Some zip codes also start with a 0 as their first few numbers, and in Python, numbers that start with 0, is removed. For example, inputting an integer such as 01234 or 00100 is saved as 1234 and 100 in Python's memory respectively. An if statement and within it, a while loop is implemented to see if the length of the "str_zip_code" is equal or less than 4, then zeros are added to the beginning of the zip code where it originally was before being added to the "url" variable. Otherwise, the elif statement accepts other five-digit zip codes and the else statement rejects all other lengths of zip codes.
Below shows to print out the connection of any URL, to make sure, the URL for the webpage exists before web scraping it:
using_request = requests.get(url)
print(using_request)
As stated before, this shows the connection, and it is successful since "200" was returned. To print the content on the HTML page in the terminal, perform the following command:
print(using_request.content)
Below shows the content on "The Weather Channel" at a particular time and what was web scraped afterward from the webpage:
Using the requests module must output all the content that appears on the webpage as text for it to be shown in the Terminal. Since this text can be difficult to read through, this information can be passed through the module Beautiful Soup to make reading this content easier.

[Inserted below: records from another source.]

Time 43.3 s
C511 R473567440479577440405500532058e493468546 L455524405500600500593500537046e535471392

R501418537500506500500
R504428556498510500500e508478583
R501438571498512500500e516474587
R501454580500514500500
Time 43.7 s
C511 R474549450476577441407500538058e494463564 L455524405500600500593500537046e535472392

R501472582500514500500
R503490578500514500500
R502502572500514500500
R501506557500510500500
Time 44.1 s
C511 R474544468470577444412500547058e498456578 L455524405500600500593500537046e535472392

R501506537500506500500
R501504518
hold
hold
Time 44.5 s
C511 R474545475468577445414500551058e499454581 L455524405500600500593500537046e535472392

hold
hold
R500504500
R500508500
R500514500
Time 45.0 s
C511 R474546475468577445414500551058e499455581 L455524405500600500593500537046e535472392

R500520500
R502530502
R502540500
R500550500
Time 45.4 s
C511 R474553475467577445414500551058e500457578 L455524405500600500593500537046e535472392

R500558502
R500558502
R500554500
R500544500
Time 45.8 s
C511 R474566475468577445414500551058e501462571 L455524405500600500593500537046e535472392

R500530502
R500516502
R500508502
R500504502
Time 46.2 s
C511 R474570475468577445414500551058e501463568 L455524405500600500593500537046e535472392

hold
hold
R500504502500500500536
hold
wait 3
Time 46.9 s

Beautiful Soup allows the user to search and print selected HTML headers on the page. To find the name of the index that wants to be scraped, a recommended way is to inspect the content through the browser console.
From inspecting the console, the needed HTML id names can be observed to showcase what needs to be printed out, in this case it is: "WxuAirQuality-sidebar-aa4a4fb6-4a9b-43be-9004-b14790f57d73"
#!/usr/bin/env python3
import requests
from bs4 import BeautifulSoup
zip_code = int(input("Enter Zip Code:"))
str_zip_code = str(zip_code)
if len(str_zip_code) <= 4:
while len(str_zip_code) <= 4:
str_zip_code = '0' + str_zip_code
url = 'https://weather.com/weather/today/l/' + str_zip_code
elif len(str_zip_code) == 5:
url = 'https://weather.com/weather/today/l/' + str_zip_code
else:
print("Enter a five digit zip code next time.")
quit()
using_requests = requests.get(url)
soup = BeautifulSoup(using_requests.content, 'html.parser')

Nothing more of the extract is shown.